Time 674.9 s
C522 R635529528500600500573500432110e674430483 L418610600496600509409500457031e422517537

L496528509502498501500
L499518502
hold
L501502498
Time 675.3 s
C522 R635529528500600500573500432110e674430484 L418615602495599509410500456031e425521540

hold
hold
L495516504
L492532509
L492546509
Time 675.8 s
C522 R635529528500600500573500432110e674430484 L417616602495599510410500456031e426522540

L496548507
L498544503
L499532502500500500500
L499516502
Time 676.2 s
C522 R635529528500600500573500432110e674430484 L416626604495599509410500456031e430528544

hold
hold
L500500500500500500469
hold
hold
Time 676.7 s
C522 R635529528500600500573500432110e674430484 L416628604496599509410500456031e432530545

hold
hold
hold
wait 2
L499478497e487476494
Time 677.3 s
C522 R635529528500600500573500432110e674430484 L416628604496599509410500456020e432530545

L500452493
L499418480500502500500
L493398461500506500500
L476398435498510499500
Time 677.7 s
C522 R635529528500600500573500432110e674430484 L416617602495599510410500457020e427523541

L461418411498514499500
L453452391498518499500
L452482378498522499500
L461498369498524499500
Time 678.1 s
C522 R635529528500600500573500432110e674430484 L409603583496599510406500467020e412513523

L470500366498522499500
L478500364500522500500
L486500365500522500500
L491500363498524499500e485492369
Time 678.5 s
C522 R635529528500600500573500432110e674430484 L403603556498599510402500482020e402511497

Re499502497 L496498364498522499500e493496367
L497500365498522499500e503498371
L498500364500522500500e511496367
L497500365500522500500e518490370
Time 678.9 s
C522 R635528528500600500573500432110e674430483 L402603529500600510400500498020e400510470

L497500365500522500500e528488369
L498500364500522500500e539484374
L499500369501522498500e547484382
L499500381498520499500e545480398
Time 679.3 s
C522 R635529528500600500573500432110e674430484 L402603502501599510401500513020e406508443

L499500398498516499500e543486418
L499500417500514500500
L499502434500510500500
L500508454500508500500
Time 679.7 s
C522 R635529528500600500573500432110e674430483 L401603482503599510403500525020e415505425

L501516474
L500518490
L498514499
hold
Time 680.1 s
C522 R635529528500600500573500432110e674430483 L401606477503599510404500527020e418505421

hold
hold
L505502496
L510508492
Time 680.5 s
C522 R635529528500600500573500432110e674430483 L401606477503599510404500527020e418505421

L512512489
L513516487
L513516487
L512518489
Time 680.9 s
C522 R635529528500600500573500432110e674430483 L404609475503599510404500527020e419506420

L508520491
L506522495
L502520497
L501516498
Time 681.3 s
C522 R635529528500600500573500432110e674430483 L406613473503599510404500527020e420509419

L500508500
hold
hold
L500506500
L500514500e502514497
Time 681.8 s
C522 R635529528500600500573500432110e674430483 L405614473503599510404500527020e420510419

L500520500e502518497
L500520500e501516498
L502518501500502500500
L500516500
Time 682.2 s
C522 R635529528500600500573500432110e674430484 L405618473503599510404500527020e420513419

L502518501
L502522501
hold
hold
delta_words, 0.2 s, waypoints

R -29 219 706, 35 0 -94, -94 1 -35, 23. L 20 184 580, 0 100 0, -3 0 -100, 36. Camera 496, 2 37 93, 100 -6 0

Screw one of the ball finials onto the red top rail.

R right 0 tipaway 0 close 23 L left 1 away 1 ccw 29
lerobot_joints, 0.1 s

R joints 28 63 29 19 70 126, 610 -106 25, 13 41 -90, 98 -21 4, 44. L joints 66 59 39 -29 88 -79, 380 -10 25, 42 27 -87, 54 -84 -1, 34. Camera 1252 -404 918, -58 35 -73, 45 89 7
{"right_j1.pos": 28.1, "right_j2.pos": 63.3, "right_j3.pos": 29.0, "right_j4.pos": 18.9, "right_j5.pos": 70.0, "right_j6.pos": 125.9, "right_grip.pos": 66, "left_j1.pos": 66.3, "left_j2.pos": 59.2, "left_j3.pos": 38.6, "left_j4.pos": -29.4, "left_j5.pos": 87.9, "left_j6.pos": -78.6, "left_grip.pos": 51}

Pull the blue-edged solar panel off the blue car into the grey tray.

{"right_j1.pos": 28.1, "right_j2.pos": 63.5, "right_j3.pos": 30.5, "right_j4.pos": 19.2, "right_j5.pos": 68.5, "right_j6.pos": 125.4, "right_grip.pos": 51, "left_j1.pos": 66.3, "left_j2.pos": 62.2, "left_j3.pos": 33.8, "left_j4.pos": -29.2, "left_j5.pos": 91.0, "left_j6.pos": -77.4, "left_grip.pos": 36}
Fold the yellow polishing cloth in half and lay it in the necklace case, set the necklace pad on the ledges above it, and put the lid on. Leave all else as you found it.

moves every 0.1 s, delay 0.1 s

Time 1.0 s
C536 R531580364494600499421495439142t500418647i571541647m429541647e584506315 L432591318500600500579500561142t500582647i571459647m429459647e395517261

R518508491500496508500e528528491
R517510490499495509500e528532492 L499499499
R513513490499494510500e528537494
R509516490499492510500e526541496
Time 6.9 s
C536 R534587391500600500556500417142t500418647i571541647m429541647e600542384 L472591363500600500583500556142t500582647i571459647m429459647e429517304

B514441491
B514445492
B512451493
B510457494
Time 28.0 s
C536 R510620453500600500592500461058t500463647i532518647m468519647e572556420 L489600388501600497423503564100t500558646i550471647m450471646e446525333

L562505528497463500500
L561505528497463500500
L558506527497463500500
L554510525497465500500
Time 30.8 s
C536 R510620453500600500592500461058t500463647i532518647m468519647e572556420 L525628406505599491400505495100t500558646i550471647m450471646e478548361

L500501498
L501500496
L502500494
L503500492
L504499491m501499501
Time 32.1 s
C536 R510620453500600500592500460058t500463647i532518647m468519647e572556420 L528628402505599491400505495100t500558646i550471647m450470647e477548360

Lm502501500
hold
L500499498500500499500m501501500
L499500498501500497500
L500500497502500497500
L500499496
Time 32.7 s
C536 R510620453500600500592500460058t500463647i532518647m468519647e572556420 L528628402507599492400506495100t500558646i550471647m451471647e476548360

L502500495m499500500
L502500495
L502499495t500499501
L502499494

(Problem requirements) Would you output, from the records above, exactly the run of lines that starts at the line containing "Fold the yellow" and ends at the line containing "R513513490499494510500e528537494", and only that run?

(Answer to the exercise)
Fold the yellow polishing cloth in half and lay it in the necklace case, set the necklace pad on the ledges above it, and put the lid on. Leave all else as you found it.

moves every 0.1 s, delay 0.1 s

Time 1.0 s
C536 R531580364494600499421495439142t500418647i571541647m429541647e584506315 L432591318500600500579500561142t500582647i571459647m429459647e395517261

R518508491500496508500e528528491
R517510490499495509500e528532492 L499499499
R513513490499494510500e528537494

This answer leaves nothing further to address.